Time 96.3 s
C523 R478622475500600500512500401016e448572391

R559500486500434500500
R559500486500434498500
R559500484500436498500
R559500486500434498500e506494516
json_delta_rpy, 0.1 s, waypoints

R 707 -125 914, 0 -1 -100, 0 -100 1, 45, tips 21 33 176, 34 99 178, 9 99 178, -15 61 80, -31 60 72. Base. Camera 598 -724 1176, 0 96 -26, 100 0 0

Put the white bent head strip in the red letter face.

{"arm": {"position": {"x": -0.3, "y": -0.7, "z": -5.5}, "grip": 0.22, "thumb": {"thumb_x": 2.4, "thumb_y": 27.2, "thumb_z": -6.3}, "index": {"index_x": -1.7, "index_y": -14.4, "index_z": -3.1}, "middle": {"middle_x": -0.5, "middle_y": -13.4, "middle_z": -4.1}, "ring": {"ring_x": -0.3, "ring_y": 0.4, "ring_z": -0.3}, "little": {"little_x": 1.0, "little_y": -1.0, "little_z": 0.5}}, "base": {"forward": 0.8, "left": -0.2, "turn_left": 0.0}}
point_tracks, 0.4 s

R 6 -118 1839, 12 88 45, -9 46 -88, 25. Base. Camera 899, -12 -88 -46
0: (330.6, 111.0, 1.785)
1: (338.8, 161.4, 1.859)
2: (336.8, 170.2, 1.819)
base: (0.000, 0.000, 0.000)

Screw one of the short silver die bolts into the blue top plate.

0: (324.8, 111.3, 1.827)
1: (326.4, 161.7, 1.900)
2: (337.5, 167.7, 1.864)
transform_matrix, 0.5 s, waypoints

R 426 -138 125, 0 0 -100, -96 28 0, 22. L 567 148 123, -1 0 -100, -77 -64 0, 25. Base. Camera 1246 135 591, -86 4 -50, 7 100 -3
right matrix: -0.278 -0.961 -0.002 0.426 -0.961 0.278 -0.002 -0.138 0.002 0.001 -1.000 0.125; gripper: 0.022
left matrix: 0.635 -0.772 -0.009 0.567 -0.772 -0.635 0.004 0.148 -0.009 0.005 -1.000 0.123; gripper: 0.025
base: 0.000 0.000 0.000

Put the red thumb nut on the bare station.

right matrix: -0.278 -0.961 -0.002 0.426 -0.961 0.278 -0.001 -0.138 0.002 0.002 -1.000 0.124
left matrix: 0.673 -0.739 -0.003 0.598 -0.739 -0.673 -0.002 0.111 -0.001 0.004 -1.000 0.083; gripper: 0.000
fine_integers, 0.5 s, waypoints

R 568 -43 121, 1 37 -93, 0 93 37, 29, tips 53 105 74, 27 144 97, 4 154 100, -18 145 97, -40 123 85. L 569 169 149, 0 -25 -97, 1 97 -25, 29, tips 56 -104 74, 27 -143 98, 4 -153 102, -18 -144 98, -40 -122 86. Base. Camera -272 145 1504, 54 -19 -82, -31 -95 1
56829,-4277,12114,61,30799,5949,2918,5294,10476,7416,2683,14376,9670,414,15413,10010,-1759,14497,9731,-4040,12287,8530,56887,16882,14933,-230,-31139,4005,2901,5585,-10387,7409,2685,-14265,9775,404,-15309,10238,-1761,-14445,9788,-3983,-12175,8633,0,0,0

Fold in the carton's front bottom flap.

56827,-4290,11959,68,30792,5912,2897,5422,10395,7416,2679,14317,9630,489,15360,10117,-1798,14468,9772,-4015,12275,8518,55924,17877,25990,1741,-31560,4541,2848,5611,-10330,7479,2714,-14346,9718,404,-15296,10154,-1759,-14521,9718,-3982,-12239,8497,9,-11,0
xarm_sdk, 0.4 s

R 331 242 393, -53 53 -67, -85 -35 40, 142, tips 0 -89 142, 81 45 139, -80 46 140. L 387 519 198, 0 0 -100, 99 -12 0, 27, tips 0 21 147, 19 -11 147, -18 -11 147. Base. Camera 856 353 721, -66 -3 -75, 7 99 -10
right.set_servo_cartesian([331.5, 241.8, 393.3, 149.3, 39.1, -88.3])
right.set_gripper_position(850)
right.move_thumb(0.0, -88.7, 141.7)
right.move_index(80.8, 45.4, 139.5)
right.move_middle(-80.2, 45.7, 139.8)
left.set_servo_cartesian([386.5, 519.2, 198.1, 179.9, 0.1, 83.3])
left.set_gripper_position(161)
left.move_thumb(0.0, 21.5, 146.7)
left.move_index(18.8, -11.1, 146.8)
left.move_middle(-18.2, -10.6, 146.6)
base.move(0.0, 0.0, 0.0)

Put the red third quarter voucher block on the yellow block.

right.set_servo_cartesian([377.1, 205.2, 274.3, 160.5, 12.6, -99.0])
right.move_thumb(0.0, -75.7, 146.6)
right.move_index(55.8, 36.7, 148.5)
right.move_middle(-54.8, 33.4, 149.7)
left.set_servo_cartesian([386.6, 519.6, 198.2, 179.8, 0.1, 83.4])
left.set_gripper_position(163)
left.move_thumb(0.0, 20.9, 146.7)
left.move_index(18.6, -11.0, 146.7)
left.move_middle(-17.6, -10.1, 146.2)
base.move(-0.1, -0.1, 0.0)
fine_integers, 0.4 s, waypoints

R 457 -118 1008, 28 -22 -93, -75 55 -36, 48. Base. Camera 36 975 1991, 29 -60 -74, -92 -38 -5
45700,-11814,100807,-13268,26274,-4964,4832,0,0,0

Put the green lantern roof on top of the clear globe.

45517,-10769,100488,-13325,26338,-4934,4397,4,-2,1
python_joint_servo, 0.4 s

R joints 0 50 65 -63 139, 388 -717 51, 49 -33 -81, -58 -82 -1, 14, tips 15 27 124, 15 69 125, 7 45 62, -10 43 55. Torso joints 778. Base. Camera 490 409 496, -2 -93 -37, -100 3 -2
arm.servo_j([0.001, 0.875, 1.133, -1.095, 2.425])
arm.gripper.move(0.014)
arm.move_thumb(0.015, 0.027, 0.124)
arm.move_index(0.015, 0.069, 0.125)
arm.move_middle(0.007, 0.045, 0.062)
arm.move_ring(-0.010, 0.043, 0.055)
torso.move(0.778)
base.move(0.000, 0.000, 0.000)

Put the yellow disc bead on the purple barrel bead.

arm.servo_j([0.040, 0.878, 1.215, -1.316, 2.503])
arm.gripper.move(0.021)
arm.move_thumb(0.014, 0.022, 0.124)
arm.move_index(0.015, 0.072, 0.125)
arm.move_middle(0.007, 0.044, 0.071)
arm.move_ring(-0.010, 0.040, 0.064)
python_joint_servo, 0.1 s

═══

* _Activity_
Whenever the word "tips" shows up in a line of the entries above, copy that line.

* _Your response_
R 707 -125 914, 0 -1 -100, 0 -100 1, 45, tips 21 33 176, 34 99 178, 9 99 178, -15 61 80, -31 60 72. Base. Camera 598 -724 1176, 0 96 -26, 100 0 0
R 568 -43 121, 1 37 -93, 0 93 37, 29, tips 53 105 74, 27 144 97, 4 154 100, -18 145 97, -40 123 85. L 569 169 149, 0 -25 -97, 1 97 -25, 29, tips 56 -104 74, 27 -143 98, 4 -153 102, -18 -144 98, -40 -122 86. Base. Camera -272 145 1504, 54 -19 -82, -31 -95 1
R 331 242 393, -53 53 -67, -85 -35 40, 142, tips 0 -89 142, 81 45 139, -80 46 140. L 387 519 198, 0 0 -100, 99 -12 0, 27, tips 0 21 147, 19 -11 147, -18 -11 147. Base. Camera 856 353 721, -66 -3 -75, 7 99 -10
R joints 0 50 65 -63 139, 388 -717 51, 49 -33 -81, -58 -82 -1, 14, tips 15 27 124, 15 69 125, 7 45 62, -10 43 55. Torso joints 778. Base. Camera 490 409 496, -2 -93 -37, -100 3 -2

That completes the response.